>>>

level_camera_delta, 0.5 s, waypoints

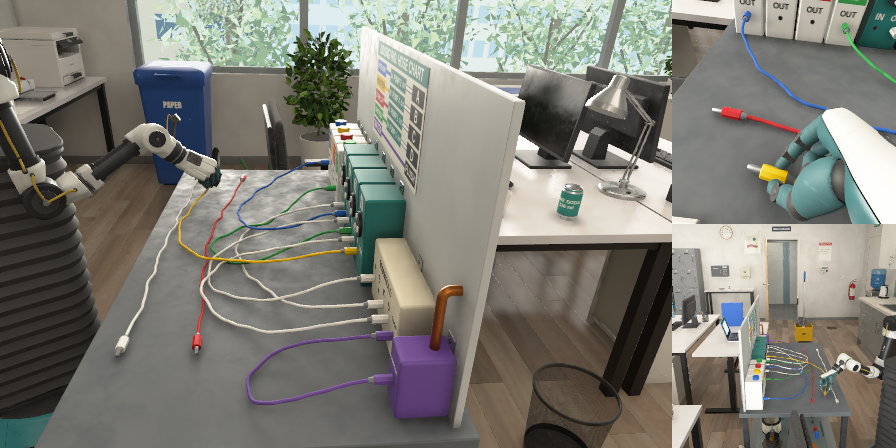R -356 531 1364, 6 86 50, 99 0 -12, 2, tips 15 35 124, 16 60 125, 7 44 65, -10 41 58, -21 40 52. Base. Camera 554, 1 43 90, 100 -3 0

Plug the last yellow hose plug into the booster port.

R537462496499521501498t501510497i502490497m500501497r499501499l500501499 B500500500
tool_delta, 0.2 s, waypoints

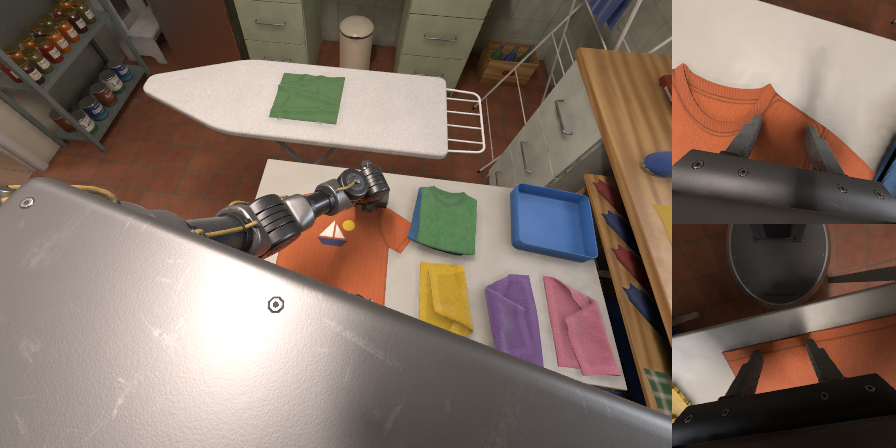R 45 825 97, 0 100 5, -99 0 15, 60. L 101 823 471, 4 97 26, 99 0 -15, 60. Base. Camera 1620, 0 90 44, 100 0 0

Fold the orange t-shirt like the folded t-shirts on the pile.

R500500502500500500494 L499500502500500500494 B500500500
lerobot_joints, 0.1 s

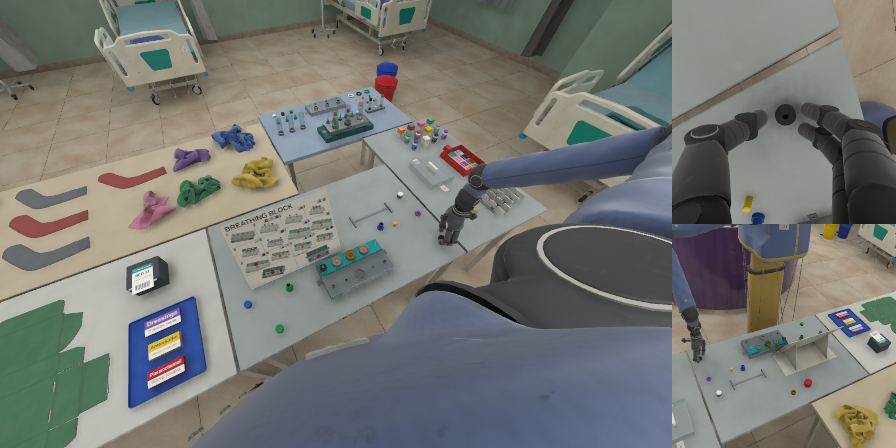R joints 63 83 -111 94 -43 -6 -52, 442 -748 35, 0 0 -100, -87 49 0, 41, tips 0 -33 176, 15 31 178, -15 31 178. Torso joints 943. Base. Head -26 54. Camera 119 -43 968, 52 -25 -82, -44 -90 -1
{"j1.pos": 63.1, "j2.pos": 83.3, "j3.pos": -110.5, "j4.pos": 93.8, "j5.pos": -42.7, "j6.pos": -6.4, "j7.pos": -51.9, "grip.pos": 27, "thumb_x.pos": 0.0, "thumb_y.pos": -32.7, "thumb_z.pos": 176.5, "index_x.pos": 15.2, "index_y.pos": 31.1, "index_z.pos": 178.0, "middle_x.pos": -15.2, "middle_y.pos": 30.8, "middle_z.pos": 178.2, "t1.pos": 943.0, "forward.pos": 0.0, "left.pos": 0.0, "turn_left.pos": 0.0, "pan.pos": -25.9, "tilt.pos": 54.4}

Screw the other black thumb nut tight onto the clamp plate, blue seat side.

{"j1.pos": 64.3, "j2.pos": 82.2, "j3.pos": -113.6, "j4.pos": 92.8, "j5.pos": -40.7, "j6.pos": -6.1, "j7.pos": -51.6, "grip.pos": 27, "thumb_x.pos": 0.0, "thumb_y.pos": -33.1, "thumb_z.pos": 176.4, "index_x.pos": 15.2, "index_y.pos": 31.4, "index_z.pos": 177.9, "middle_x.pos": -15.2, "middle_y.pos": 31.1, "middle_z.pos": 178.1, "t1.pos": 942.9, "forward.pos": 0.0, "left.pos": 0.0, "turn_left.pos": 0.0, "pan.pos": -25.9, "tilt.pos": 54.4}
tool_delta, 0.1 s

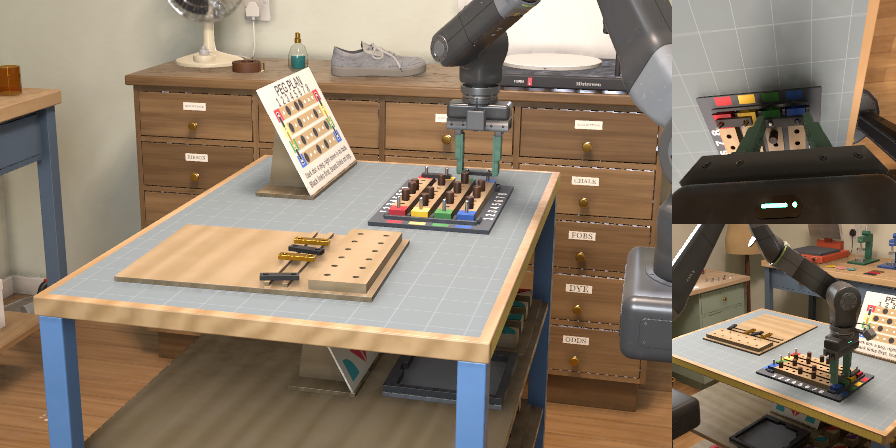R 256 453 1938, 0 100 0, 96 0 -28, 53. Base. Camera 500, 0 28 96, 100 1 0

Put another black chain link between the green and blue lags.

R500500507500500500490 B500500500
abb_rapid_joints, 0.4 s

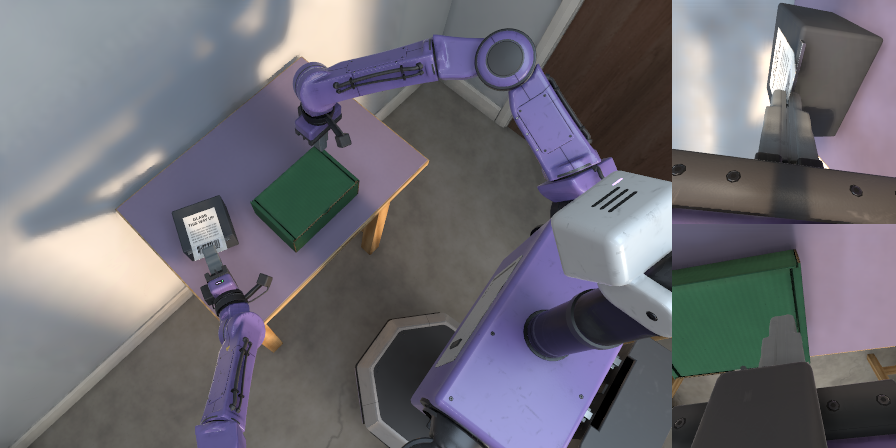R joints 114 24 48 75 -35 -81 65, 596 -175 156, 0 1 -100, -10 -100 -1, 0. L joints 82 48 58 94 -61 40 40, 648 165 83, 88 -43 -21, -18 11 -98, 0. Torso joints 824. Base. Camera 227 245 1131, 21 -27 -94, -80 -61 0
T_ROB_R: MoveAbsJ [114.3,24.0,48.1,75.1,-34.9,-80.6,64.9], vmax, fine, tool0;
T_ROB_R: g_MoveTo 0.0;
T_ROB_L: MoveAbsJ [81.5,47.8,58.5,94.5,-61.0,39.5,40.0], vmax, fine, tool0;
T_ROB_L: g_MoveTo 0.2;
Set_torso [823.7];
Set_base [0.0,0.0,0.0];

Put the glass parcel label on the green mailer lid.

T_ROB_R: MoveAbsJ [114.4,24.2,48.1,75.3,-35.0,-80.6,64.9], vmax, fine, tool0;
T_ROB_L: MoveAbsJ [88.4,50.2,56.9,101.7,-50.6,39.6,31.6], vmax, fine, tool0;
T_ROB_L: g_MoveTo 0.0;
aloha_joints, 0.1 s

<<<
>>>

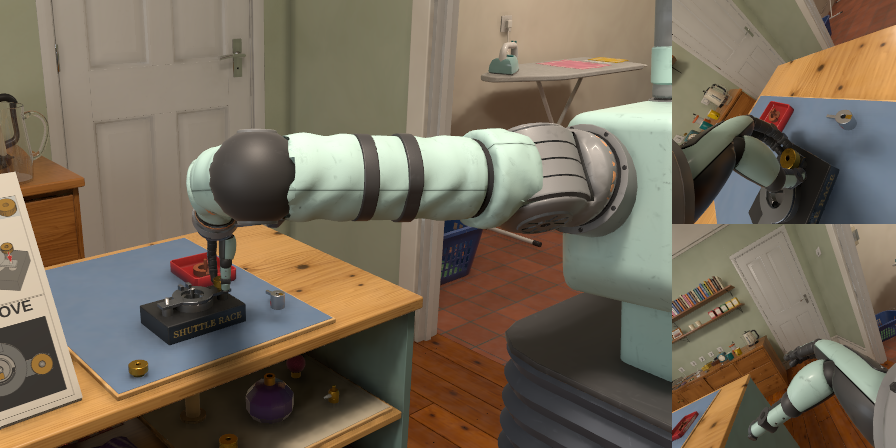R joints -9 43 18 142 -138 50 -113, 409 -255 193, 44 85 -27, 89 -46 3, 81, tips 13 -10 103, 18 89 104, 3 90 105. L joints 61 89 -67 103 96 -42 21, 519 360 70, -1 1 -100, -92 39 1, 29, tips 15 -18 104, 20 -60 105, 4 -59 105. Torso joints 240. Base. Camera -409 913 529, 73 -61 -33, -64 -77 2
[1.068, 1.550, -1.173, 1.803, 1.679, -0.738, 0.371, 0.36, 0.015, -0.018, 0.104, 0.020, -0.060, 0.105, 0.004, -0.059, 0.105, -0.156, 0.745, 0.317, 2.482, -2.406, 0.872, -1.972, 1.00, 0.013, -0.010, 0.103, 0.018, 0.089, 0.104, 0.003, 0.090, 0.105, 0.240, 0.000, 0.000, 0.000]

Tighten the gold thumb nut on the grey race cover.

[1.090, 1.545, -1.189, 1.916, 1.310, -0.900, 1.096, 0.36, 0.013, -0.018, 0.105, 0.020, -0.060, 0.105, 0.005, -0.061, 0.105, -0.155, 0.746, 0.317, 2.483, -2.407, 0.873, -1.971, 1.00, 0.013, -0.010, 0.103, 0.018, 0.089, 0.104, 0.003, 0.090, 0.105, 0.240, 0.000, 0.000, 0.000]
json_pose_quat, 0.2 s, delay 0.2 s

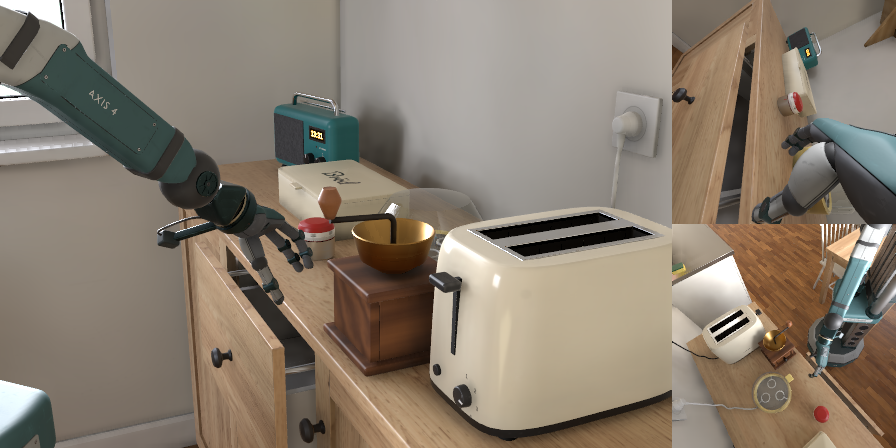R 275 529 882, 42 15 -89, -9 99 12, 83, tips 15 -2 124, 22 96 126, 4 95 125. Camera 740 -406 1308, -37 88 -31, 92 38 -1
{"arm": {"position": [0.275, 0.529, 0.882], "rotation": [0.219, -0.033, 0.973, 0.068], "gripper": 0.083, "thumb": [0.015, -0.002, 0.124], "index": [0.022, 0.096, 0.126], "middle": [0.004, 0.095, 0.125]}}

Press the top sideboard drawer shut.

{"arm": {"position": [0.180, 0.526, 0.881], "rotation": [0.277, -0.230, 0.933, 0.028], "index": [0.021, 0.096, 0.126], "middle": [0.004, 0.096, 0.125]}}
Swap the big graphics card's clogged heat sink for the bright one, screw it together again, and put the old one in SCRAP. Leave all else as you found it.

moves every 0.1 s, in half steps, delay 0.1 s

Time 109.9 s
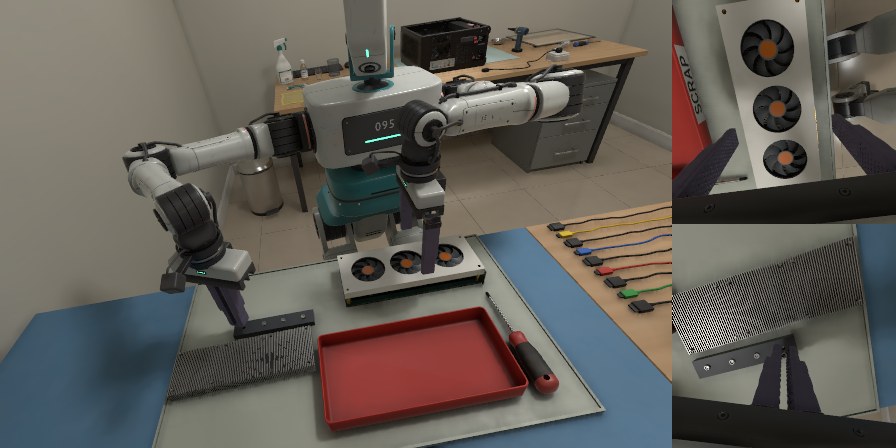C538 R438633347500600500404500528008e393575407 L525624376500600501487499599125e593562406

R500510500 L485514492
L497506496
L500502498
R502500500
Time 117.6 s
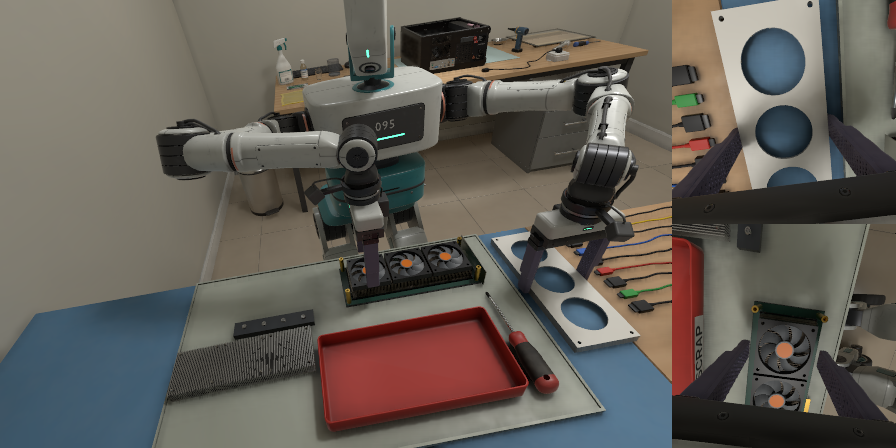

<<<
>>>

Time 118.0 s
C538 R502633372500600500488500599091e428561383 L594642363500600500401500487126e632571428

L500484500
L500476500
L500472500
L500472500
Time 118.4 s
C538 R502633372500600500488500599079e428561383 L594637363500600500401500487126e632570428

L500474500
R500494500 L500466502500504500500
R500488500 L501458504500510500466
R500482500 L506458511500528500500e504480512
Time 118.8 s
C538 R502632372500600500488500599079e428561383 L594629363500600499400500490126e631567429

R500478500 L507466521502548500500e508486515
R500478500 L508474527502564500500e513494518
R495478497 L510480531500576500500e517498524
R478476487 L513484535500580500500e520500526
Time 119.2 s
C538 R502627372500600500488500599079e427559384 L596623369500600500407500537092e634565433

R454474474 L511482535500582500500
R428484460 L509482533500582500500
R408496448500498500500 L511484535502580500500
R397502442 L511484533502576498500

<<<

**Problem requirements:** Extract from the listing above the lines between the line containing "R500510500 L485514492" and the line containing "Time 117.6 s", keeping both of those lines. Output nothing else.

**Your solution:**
R500510500 L485514492
L497506496
L500502498
R502500500
Time 117.6 s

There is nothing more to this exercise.